Edwina had been about to answer him when Patrick cut her off and looked menacingly at Malcolm. “I am a magistrate. And if you say one more word, or detain this child any further, we shall put you in jail and hasten to deport you from the country.” But as Patrick said the words, for the first time, Malcolm Stone looked truly deflated. He watched as Patrick opened the door, and Edwina walked her out. And Alexis only looked back once over her shoulder. A moment later they were all downstairs again, and the nightmare was ended, as Edwina thanked God that Alexis had never married him, and prayed that she would get her back to San Francisco without anyone ever knowing what had happened. And as for Alexis’s movie career, she could kiss that goodbye. From now on, Edwina promised herself, Alexis was going to stay home with Fannie and learn to make bread and oatmeal cookies. But what made her saddest of all was knowing that no matter how much love Edwina had given her over the years, it had never been enough, and she had sold herself in her futile search for a daddy.
She said as much to Patrick later that night, once Alexis was in Edwina’s bed at Claridge’s. There had
been a long tearful scene, hysterical apologies, and Alexis begging Edwina for forgiveness. None of which had been necessary, as Edwina held her in her arms and they both cried, and at last she had fallen asleep, and Edwina had come back outside into the living room, to talk to Patrick.
“How is she?” He looked worried, it had been a long evening for all of them, but they had come out of it a lot better off than Patrick had expected. The girl was basically fine, and Malcolm Stone had been surprisingly easy to dispose of.
“She’s asleep, thank God,” Edwina answered with a sigh as she sat down, and he poured her a glass of champagne. “What a night.”
“What a dreadful character he was. Do you think he’ll come back to haunt you?” She had wondered about it herself, but there was little she could do about it now, other than tell George and have him blacklisted, but she wasn’t anxious to do that either.

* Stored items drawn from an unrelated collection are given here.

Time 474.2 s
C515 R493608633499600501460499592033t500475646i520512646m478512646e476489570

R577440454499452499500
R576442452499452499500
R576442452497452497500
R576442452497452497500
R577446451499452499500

“I don’t know. I hope not. It doesn’t exactly make him look like a prince either. Thank God he was too lazy to marry her. We could have had it annulled, of course, but it would have complicated everything, and I’m sure then it would have ended up in the papers.”
“And now?”
“With luck, I can sneak her back into the country, and no one will know. Do you suppose I can get a passport for her here?”
“I’ll talk to the embassy for you tomorrow.” He knew the American ambassador well, and hopefully he could get a passport for her, without too many questions. As Malcolm Stone had done, he was just going to say she lost it, while traveling with her sister.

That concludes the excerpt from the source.